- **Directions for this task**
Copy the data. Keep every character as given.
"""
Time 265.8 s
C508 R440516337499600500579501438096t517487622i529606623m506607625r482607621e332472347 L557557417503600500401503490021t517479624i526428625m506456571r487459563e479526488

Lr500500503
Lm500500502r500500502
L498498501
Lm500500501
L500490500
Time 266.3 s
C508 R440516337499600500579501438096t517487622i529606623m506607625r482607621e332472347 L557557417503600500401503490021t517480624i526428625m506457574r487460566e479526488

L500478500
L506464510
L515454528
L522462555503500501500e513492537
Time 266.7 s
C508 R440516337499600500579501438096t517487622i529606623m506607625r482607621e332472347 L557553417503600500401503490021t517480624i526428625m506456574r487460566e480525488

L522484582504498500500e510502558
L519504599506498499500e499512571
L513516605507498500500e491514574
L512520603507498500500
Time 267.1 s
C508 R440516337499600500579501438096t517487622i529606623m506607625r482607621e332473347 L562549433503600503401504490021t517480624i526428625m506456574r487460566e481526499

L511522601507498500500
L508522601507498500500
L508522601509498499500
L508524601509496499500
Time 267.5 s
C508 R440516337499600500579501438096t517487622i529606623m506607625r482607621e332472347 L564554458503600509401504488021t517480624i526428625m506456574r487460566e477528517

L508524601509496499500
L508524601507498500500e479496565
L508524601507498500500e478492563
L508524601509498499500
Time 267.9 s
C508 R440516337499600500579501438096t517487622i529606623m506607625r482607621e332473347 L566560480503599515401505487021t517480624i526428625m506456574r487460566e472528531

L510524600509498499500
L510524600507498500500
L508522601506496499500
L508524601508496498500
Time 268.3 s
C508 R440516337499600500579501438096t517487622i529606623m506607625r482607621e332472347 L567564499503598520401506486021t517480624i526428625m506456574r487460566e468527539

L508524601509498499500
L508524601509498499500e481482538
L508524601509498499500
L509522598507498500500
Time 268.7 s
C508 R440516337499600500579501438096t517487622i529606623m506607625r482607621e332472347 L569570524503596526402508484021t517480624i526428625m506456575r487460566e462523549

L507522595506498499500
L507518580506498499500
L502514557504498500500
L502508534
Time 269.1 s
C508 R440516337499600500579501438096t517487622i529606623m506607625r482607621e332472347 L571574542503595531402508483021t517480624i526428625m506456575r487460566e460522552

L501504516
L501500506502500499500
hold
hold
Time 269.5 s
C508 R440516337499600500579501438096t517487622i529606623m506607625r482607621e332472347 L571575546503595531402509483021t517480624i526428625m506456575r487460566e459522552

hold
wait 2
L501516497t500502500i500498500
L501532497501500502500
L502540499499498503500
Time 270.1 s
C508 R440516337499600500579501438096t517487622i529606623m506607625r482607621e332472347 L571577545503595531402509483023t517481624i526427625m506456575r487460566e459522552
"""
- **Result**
Time 265.8 s
C508 R440516337499600500579501438096t517487622i529606623m506607625r482607621e332472347 L557557417503600500401503490021t517479624i526428625m506456571r487459563e479526488

Lr500500503
Lm500500502r500500502
L498498501
Lm500500501
L500490500
Time 266.3 s
C508 R440516337499600500579501438096t517487622i529606623m506607625r482607621e332472347 L557557417503600500401503490021t517480624i526428625m506457574r487460566e479526488

L500478500
L506464510
L515454528
L522462555503500501500e513492537
Time 266.7 s
C508 R440516337499600500579501438096t517487622i529606623m506607625r482607621e332472347 L557553417503600500401503490021t517480624i526428625m506456574r487460566e480525488

L522484582504498500500e510502558
L519504599506498499500e499512571
L513516605507498500500e491514574
L512520603507498500500
Time 267.1 s
C508 R440516337499600500579501438096t517487622i529606623m506607625r482607621e332473347 L562549433503600503401504490021t517480624i526428625m506456574r487460566e481526499

L511522601507498500500
L508522601507498500500
L508522601509498499500
L508524601509496499500
Time 267.5 s
C508 R440516337499600500579501438096t517487622i529606623m506607625r482607621e332472347 L564554458503600509401504488021t517480624i526428625m506456574r487460566e477528517

L508524601509496499500
L508524601507498500500e479496565
L508524601507498500500e478492563
L508524601509498499500
Time 267.9 s
C508 R440516337499600500579501438096t517487622i529606623m506607625r482607621e332473347 L566560480503599515401505487021t517480624i526428625m506456574r487460566e472528531

L510524600509498499500
L510524600507498500500
L508522601506496499500
L508524601508496498500
Time 268.3 s
C508 R440516337499600500579501438096t517487622i529606623m506607625r482607621e332472347 L567564499503598520401506486021t517480624i526428625m506456574r487460566e468527539

L508524601509498499500
L508524601509498499500e481482538
L508524601509498499500
L509522598507498500500
Time 268.7 s
C508 R440516337499600500579501438096t517487622i529606623m506607625r482607621e332472347 L569570524503596526402508484021t517480624i526428625m506456575r487460566e462523549

L507522595506498499500
L507518580506498499500
L502514557504498500500
L502508534
Time 269.1 s
C508 R440516337499600500579501438096t517487622i529606623m506607625r482607621e332472347 L571574542503595531402508483021t517480624i526428625m506456575r487460566e460522552

L501504516
L501500506502500499500
hold
hold
Time 269.5 s
C508 R440516337499600500579501438096t517487622i529606623m506607625r482607621e332472347 L571575546503595531402509483021t517480624i526428625m506456575r487460566e459522552

hold
wait 2
L501516497t500502500i500498500
L501532497501500502500
L502540499499498503500
Time 270.1 s
C508 R440516337499600500579501438096t517487622i529606623m506607625r482607621e332472347 L571577545503595531402509483023t517481624i526427625m506456575r487460566e459522552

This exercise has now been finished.